Guilty: According to the Free Press, Sharp’s initial version of what happened was that he was forced at gunpoint to haul the cocaine. Eventually, he entered a guilty plea to drug conspiracy. He was one of nearly 20 defendants indicted in the scheme.
Unhappy birthday: In 2014, Sharp was sentenced to three years in federal prison at a court hearing that coincided with his 90th birthday. As described in Free Press coverage, he urged the judge to let him avoid time behind bars and even threatened to kill himself. “I’m really heartbroken I did what I did. But it’s done. I won’t live in prison, I’m just going to end my life if I end up there,” he said. Sharp’s lawyer, who said his client had dementia, argued unsuccessfully that he had been “brainwashed” and threatened by drug lords.

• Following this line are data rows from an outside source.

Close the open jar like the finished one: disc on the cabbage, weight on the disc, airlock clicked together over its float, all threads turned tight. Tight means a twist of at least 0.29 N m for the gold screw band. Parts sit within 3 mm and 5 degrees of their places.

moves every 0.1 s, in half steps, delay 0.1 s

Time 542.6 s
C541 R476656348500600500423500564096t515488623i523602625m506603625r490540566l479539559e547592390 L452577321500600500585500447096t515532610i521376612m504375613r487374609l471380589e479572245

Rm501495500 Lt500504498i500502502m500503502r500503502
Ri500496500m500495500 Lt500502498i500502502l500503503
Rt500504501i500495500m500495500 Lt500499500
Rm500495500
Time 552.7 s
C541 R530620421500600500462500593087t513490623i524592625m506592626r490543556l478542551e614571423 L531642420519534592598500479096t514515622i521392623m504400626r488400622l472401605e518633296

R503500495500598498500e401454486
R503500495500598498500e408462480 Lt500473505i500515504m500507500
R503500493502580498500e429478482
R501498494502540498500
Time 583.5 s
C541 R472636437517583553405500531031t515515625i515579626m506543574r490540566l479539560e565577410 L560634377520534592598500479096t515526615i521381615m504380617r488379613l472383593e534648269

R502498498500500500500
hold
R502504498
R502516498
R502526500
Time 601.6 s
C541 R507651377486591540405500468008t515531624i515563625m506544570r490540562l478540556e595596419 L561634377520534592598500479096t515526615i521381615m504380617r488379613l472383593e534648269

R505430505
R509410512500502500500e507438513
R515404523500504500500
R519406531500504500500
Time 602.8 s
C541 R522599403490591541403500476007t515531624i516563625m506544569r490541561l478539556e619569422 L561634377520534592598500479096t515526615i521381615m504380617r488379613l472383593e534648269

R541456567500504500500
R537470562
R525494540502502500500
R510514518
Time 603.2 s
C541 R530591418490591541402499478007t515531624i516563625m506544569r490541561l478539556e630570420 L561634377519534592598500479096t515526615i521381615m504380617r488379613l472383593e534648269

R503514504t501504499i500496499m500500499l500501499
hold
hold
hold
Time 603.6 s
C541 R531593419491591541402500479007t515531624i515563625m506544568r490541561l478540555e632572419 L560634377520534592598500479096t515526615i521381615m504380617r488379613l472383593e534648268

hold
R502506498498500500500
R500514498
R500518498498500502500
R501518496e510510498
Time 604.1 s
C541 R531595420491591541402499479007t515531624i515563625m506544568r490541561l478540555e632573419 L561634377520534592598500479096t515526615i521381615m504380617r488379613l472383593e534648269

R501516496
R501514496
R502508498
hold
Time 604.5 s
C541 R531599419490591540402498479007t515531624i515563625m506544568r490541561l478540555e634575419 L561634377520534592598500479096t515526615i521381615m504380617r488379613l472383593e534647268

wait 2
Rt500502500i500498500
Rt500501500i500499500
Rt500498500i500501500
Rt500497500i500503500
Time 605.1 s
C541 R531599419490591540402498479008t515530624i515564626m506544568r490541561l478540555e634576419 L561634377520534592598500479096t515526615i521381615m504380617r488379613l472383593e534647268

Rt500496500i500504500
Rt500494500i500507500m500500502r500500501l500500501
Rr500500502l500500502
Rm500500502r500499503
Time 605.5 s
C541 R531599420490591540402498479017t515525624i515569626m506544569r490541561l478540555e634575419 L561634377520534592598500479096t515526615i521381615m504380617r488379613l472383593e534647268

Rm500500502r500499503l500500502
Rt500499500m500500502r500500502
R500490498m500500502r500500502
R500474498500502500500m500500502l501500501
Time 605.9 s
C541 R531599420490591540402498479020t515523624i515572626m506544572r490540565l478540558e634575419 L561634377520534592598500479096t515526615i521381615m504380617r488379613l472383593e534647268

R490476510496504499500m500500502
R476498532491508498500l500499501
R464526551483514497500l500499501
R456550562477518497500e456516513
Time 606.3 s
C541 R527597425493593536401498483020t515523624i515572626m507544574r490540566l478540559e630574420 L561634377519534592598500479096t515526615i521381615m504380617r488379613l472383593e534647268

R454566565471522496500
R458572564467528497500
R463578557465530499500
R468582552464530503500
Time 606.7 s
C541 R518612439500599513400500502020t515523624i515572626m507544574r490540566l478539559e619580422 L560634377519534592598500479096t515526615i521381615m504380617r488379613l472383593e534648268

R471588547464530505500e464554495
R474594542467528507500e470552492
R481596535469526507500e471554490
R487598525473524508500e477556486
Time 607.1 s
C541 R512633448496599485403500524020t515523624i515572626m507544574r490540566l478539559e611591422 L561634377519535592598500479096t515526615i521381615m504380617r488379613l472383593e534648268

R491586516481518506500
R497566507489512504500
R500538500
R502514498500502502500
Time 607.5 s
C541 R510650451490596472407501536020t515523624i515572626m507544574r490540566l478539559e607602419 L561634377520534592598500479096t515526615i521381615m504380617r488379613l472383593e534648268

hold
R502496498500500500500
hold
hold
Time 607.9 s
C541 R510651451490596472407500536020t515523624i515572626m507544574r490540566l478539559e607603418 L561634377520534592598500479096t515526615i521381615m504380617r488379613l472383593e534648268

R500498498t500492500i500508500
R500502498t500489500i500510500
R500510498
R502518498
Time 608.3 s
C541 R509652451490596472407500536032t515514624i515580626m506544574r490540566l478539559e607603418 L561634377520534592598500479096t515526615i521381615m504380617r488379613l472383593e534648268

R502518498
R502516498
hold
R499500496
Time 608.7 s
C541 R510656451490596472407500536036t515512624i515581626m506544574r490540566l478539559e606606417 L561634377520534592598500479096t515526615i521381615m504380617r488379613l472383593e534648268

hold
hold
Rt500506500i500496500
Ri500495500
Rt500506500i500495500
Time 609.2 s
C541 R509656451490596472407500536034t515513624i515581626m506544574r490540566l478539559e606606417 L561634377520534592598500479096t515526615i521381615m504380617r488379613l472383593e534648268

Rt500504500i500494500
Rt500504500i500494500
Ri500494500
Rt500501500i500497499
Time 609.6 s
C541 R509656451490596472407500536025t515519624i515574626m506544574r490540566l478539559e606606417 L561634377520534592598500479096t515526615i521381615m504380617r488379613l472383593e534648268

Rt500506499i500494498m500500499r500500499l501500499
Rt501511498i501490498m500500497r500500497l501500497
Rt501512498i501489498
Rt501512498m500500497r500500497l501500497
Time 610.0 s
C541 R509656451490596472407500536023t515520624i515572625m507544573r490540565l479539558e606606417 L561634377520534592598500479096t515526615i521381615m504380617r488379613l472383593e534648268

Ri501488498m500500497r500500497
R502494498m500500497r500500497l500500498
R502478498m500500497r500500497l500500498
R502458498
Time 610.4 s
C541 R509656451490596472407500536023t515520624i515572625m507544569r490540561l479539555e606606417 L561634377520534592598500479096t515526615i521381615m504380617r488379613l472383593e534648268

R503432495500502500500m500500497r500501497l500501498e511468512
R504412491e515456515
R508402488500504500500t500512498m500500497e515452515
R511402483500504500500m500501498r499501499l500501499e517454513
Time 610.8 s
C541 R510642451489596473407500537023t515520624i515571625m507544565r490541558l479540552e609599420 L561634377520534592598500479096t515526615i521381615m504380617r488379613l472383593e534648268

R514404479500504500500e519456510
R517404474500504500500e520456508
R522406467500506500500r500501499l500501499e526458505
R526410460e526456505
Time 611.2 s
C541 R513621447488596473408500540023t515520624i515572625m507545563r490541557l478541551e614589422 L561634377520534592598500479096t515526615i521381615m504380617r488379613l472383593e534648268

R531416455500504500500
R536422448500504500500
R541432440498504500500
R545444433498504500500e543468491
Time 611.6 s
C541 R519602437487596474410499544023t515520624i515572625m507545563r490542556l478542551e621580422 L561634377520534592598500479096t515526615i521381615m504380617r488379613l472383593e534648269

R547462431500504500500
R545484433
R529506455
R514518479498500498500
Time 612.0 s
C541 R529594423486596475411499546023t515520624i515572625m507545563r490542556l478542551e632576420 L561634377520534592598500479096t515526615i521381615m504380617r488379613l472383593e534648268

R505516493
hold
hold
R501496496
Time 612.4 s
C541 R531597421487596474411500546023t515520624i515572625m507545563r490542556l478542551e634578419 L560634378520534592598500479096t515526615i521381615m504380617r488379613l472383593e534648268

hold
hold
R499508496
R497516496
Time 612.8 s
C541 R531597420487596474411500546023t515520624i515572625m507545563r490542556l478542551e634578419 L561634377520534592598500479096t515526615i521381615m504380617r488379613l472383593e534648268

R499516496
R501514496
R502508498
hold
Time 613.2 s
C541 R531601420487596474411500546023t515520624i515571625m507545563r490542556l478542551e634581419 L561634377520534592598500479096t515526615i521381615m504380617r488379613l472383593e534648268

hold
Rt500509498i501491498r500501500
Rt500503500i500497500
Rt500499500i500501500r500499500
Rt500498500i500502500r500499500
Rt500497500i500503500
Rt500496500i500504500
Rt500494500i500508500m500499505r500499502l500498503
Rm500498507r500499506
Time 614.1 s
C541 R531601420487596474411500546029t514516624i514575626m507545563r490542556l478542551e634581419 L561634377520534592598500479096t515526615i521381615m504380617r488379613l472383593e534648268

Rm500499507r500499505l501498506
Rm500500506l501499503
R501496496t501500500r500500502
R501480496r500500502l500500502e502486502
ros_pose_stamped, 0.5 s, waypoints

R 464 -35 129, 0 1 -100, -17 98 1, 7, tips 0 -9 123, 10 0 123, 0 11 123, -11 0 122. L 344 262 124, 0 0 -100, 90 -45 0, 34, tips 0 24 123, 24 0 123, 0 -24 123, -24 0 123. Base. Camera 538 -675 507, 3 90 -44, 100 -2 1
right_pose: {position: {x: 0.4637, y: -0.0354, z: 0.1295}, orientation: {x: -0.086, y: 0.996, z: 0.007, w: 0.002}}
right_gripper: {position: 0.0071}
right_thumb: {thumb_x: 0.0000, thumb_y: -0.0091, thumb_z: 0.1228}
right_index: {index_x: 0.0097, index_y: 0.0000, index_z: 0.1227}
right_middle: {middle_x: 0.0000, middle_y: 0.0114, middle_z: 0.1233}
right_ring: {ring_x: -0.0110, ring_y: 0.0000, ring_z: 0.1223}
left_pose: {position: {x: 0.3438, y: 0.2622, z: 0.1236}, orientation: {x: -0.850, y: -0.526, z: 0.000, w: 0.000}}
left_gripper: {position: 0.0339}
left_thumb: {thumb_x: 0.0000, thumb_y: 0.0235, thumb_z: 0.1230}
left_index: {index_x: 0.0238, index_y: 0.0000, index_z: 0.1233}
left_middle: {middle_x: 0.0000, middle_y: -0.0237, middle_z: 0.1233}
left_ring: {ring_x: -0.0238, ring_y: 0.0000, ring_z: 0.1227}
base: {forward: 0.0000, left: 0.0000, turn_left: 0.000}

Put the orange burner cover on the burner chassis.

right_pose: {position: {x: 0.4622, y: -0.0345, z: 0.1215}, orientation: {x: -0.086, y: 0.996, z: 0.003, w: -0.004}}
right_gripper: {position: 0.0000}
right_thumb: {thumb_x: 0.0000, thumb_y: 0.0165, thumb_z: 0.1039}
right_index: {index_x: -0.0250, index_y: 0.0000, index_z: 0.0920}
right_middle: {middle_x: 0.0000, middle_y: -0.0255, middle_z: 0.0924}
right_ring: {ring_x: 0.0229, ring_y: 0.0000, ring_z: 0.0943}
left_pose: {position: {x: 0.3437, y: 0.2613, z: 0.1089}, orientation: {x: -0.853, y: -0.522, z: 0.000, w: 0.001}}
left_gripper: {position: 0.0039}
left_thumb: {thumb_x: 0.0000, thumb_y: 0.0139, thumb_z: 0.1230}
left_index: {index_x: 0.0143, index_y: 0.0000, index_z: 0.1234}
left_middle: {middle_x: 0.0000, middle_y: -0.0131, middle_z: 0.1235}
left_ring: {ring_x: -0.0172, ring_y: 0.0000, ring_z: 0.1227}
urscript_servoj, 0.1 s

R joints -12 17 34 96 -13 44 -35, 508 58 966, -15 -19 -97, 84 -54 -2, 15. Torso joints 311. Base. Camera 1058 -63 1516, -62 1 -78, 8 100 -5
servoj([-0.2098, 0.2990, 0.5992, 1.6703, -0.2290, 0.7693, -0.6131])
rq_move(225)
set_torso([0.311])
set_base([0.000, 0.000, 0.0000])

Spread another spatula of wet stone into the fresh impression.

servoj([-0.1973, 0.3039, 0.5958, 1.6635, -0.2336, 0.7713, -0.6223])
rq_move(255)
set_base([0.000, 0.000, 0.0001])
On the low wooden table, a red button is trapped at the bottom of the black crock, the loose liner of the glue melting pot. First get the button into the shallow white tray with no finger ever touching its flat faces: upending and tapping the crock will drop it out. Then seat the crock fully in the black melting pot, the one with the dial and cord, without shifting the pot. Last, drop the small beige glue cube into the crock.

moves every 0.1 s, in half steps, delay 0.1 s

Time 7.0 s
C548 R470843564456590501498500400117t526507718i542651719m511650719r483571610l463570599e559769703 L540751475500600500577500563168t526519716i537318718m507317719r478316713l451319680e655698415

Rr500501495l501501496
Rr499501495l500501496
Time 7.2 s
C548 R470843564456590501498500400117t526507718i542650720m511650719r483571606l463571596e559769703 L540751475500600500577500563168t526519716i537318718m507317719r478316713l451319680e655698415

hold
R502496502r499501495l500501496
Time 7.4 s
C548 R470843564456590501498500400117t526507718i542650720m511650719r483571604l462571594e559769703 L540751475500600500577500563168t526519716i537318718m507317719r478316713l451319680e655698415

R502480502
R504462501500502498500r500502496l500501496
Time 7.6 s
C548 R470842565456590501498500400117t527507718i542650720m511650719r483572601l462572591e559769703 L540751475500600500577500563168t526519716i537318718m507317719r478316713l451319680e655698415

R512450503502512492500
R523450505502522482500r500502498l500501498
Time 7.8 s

Sending a message: In sentencing Sharp, U.S. District Judge Nancy Edmunds said said she couldn’t justify not sending the frail senior citizen to prison considering the seriousness of his crime. Edmunds noted that not locking up Sharp would send the wrong message: “If you want to inoculate your organization from punishment … get an elderly person to do your deliveries for you, because they’re not going to go to prison for it.”
Out early: In 2015, Sharp was granted an early release because he had six to nine months to live due to an undisclosed terminal illness. He wound up living nearly a year and a half in freedom. Sharp is buried at the National Memorial Cemetery of the Pacific in Hawaii, a final resting place for those who’ve served in active duty for the U.S. military.
Source : Julie Hinds, “Clint Eastwood’s ‘The Mule’ inspired by senior citizen drug bust in Michigan“, Detroit Free Press, December 13, 2018.